These past weeks, I’ve been working a lot on my side project and I’ve made a new release of it. First of all, the project has been renamed “Foundry” (instead of “rlife”). I wanted to find a better name for this project and as this project is now actually based on Vulkan (that was my primary objective when I started it), I thought it would be a good idea to give a name related to it. Plus, there was no crates already named “Foundry”.
So the biggest change is that the computations for passing from a generation of a grid to the next one are not done with the CPU anymore but with the GPU via the Vulkan API. To add the Vulkan support, I’ve used vulkano. The grid is represented as a
Vec where each cell is a
u8. So instead of computing and writing sequentially the new states of the cells in another new grid, we have now two grids (one for the current generation and the other for the next one) contained inside images stored on the Vulkan device’s memory (ideally the graphic card’s memory when there is one on the machine) and the device will launch parallel computations for determining and writing the next states of the cells.

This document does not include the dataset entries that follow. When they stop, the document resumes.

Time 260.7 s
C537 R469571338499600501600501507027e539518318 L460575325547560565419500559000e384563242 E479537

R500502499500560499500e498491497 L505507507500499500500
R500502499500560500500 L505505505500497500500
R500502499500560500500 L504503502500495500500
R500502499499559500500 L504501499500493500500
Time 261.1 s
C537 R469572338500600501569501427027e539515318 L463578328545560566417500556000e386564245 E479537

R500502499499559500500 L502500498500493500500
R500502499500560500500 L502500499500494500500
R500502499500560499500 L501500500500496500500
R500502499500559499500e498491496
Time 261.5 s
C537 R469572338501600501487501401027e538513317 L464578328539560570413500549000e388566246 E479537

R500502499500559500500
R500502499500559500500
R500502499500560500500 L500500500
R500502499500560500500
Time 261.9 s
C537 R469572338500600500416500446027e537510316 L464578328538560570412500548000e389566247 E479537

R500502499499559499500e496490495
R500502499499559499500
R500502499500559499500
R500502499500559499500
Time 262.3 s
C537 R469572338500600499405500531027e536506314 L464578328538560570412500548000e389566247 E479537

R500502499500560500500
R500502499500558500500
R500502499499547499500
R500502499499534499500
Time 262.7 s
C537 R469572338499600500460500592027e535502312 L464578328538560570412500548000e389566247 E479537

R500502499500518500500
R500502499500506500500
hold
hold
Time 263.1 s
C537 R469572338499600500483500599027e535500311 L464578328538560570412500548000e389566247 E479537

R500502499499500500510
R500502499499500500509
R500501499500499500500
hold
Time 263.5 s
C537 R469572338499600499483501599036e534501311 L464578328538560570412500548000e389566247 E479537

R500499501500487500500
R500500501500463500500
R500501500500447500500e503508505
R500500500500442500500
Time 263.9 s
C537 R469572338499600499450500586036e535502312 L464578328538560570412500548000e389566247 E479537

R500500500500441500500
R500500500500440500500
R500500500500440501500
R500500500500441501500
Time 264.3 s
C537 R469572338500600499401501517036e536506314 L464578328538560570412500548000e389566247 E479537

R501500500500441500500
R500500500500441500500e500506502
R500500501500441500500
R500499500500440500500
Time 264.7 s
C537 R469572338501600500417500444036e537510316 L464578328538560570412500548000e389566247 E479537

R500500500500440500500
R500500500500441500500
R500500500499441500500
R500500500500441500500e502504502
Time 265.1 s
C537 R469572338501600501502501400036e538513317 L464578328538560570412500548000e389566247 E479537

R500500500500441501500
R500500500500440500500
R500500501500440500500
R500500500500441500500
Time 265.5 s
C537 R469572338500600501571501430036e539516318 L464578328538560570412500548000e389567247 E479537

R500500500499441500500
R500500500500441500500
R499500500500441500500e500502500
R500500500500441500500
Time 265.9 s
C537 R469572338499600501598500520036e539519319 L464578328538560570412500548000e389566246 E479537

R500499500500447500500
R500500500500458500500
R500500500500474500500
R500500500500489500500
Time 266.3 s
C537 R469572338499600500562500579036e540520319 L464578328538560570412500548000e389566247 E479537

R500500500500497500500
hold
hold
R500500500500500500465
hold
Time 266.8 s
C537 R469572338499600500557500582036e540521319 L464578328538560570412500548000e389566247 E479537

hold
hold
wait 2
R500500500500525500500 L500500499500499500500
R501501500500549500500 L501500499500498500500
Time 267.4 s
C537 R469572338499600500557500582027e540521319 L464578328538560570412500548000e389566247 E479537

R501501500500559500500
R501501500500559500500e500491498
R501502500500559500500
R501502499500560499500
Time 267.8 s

So what are the results in term of performances? It turned out that there are huge gains regarding the time which is taken to compute the next generations of grids. Especially for computing a lot of generations at once and/or for large grids. Here are the results I’ve got with my machine that have an Intel Core i7-6700 as a CPU and an AMD Radeon RX 480 as a GPU (I’ve first generated a grid filled randomly and with a certain requested size and then run the computations):
- calculating 1000 generations of a toroidal grid with a width of 1024 cells and a height of 1024 cells with the CPU: 74.040 seconds
- doing the same with the GPU: 0.754 seconds
- calculating 1000 generations of a resizable grid with a width of 1024 cells and a height of 1024 cells with the CPU: 100.603 seconds
- doing the same with the GPU: 1.968 seconds
- calculating 1 generation of a toroidal grid with a width of 16384 cells and a height of 16384 cells with the CPU: 18.917 seconds
- doing the same with the GPU: 0.083 seconds
- calculating 1 generation of a resizable grid with a width of 16384 cells and a height of 16384 cells with the CPU: 25.903 seconds
- doing the same with the GPU: 0.243 seconds
I will soon write proper benchmarks for Foundry for better measurements.
Obviously, this is the very first implementation of the Vulkan API support so there are a lot of optimizations left to do.
See the PR that brings the Vulkan support for more details.
The next goal is to find a way for rendering the grid using Vulkan, so that Foundry can be used within GUI applications.